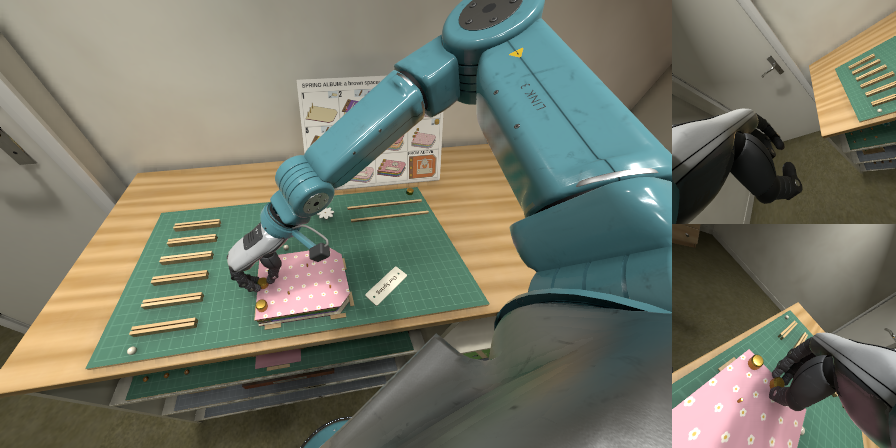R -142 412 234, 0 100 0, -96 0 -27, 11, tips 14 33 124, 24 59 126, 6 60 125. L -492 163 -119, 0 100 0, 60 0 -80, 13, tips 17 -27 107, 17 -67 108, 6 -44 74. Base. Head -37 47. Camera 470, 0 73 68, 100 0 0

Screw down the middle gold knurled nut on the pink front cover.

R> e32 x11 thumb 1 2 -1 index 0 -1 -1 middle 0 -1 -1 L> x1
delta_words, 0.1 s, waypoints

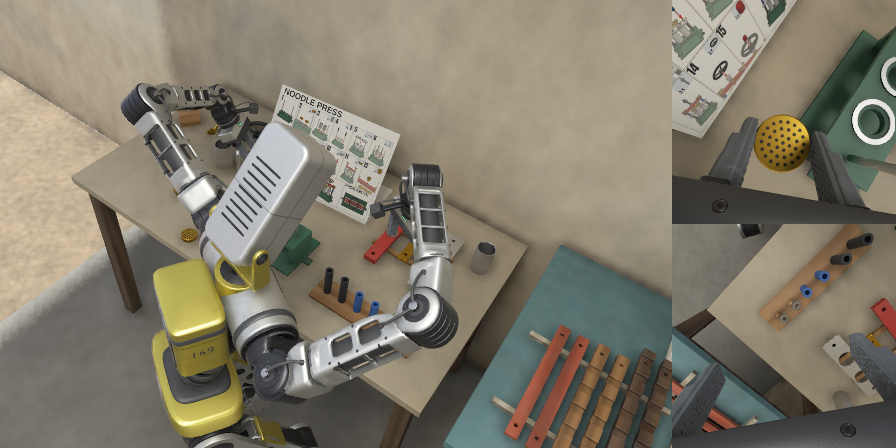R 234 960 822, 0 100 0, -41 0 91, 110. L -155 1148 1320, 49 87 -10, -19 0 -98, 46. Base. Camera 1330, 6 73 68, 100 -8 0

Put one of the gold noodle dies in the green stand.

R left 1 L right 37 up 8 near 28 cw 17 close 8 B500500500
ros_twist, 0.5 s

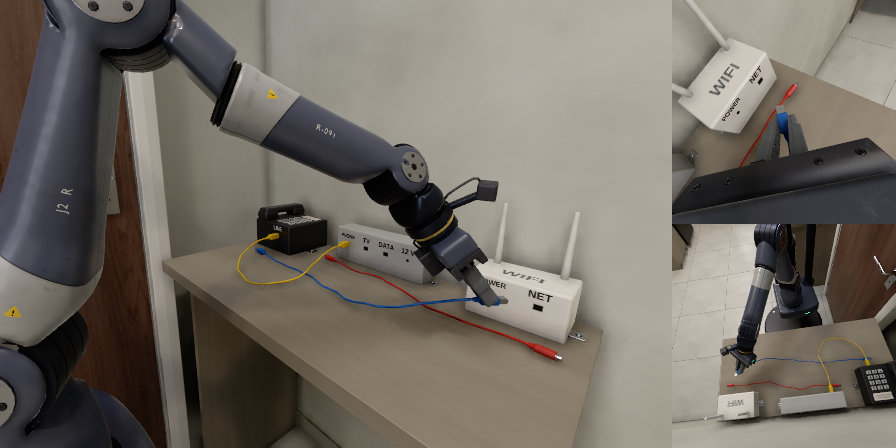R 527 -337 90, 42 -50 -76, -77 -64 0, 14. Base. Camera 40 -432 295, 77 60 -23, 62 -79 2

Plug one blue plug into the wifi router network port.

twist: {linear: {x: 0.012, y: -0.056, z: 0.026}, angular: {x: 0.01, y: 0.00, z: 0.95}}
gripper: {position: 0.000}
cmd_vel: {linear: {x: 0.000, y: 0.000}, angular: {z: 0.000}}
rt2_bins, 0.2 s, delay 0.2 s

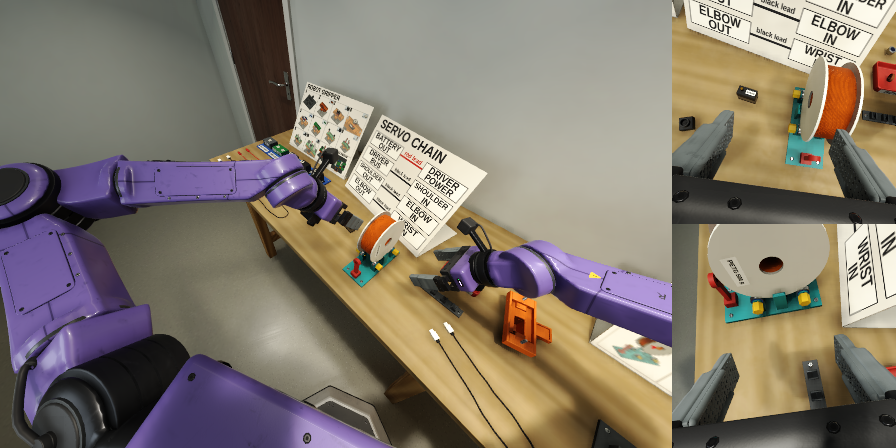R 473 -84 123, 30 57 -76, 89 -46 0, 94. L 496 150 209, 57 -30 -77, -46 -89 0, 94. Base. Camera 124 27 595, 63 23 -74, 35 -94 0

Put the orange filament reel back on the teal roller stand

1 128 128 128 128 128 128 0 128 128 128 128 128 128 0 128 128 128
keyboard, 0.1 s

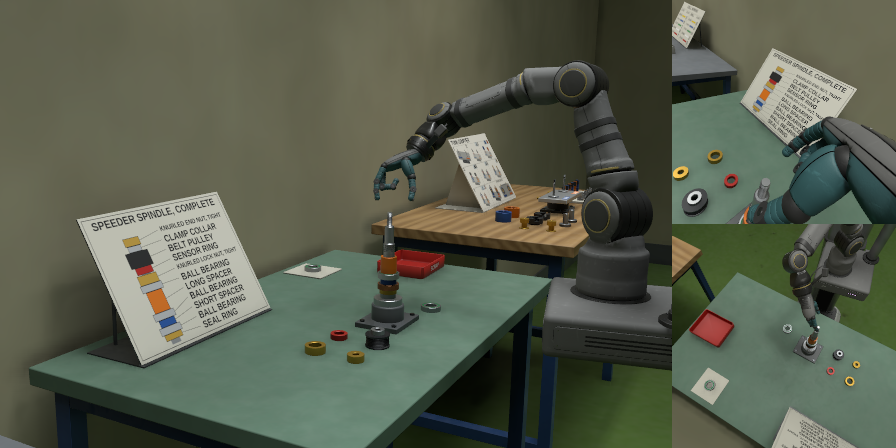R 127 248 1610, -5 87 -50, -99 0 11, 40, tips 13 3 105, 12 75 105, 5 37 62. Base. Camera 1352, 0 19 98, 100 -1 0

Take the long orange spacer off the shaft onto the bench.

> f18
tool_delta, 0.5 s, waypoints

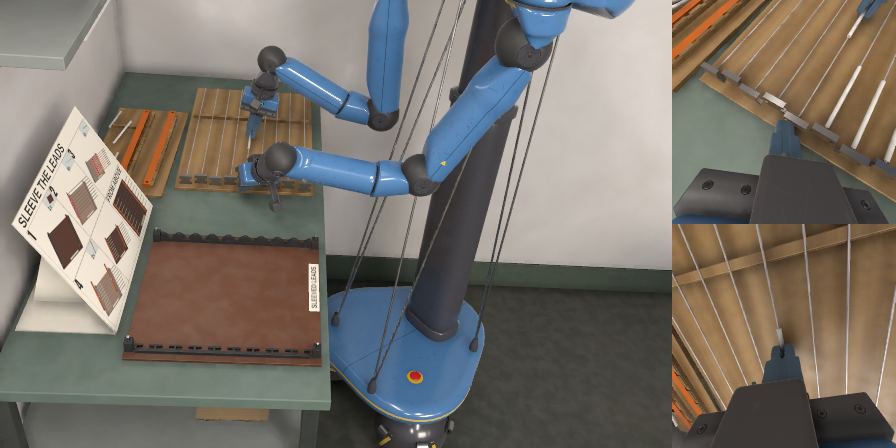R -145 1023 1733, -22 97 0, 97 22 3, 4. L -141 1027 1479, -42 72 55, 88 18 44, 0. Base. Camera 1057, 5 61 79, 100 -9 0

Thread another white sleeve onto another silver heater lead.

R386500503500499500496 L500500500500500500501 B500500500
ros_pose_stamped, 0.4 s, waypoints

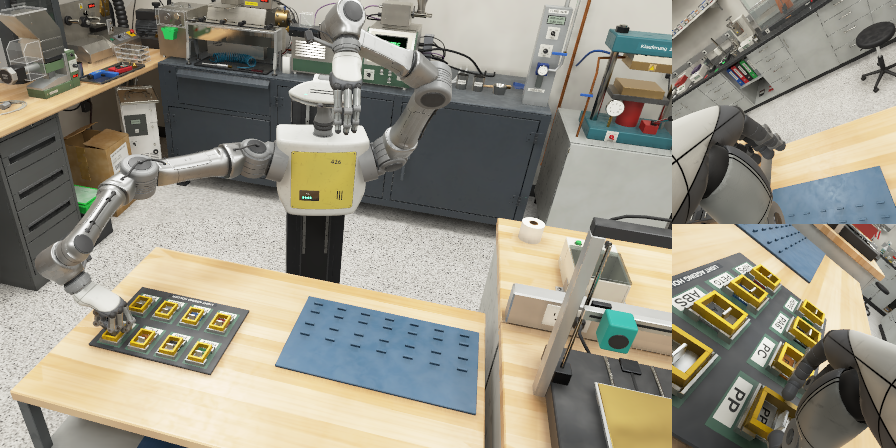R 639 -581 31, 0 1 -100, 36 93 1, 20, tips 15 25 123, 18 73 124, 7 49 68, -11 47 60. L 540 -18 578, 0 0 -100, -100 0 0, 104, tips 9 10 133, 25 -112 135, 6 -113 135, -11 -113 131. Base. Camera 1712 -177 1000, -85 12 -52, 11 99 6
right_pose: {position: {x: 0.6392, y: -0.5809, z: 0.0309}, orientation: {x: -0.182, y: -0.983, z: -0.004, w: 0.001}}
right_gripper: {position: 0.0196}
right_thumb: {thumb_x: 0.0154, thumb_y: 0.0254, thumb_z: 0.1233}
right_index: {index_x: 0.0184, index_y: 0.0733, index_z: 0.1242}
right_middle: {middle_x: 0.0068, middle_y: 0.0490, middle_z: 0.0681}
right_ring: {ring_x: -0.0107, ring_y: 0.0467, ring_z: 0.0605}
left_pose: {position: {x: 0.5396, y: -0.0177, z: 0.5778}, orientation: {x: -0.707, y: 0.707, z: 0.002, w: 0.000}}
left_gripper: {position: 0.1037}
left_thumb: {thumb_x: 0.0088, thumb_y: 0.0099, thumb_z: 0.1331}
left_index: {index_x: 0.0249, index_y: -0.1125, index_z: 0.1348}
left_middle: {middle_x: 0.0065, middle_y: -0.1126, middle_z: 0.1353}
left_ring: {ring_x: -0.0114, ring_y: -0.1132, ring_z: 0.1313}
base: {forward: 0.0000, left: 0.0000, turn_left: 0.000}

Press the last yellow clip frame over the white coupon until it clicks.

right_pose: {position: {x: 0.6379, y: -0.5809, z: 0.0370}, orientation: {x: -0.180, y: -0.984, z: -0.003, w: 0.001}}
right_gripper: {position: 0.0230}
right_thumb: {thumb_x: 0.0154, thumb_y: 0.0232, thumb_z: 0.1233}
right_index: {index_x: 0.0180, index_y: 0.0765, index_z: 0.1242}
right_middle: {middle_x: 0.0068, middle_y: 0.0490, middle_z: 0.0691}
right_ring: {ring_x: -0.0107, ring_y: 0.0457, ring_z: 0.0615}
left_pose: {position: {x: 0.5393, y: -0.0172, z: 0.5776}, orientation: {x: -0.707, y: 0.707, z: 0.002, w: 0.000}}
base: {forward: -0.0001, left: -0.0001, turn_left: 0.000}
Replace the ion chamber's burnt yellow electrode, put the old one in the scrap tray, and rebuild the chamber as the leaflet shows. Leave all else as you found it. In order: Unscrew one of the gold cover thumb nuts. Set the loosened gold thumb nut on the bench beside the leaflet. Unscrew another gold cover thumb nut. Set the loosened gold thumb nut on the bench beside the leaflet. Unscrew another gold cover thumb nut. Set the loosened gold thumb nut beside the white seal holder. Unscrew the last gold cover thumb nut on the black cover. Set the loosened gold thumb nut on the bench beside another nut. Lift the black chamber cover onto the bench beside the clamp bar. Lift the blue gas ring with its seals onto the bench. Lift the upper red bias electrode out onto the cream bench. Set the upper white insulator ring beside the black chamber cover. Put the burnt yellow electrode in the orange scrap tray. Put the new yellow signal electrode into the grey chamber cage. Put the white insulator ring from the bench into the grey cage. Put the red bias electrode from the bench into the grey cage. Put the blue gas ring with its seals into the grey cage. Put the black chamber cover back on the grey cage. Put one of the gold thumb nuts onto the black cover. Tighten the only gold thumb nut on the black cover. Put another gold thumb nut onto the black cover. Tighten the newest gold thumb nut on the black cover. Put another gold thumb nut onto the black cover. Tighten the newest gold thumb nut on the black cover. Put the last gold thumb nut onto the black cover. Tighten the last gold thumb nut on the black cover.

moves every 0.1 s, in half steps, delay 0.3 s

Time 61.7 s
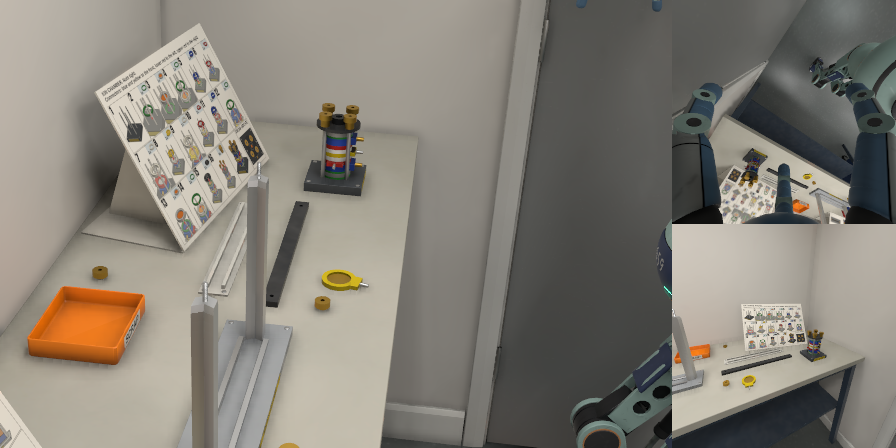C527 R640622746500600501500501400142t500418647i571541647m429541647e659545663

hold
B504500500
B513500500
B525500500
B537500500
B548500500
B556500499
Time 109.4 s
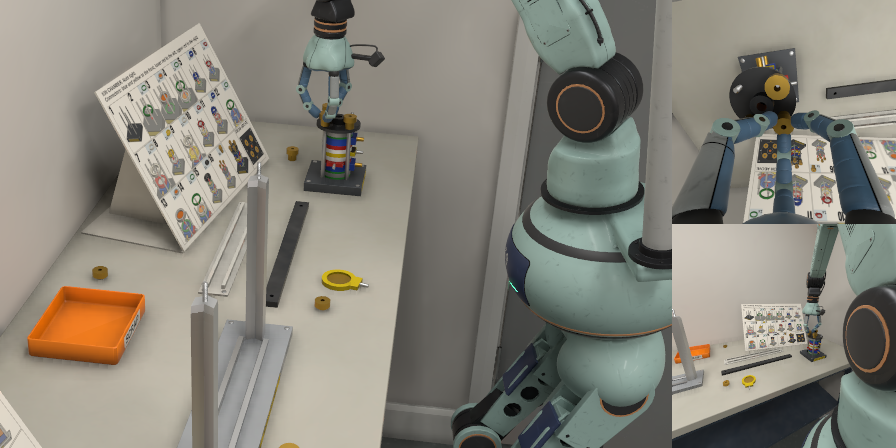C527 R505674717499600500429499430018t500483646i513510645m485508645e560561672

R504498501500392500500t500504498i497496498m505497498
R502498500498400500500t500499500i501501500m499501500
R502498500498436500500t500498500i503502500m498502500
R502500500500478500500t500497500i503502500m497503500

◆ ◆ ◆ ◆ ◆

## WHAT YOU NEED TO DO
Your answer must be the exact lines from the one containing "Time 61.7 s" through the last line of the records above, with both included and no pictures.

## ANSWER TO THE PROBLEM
Time 61.7 s
C527 R640622746500600501500501400142t500418647i571541647m429541647e659545663

hold
B504500500
B513500500
B525500500
B537500500
B548500500
B556500499
Time 109.4 s
C527 R505674717499600500429499430018t500483646i513510645m485508645e560561672

R504498501500392500500t500504498i497496498m505497498
R502498500498400500500t500499500i501501500m499501500
R502498500498436500500t500498500i503502500m498502500
R502500500500478500500t500497500i503502500m497503500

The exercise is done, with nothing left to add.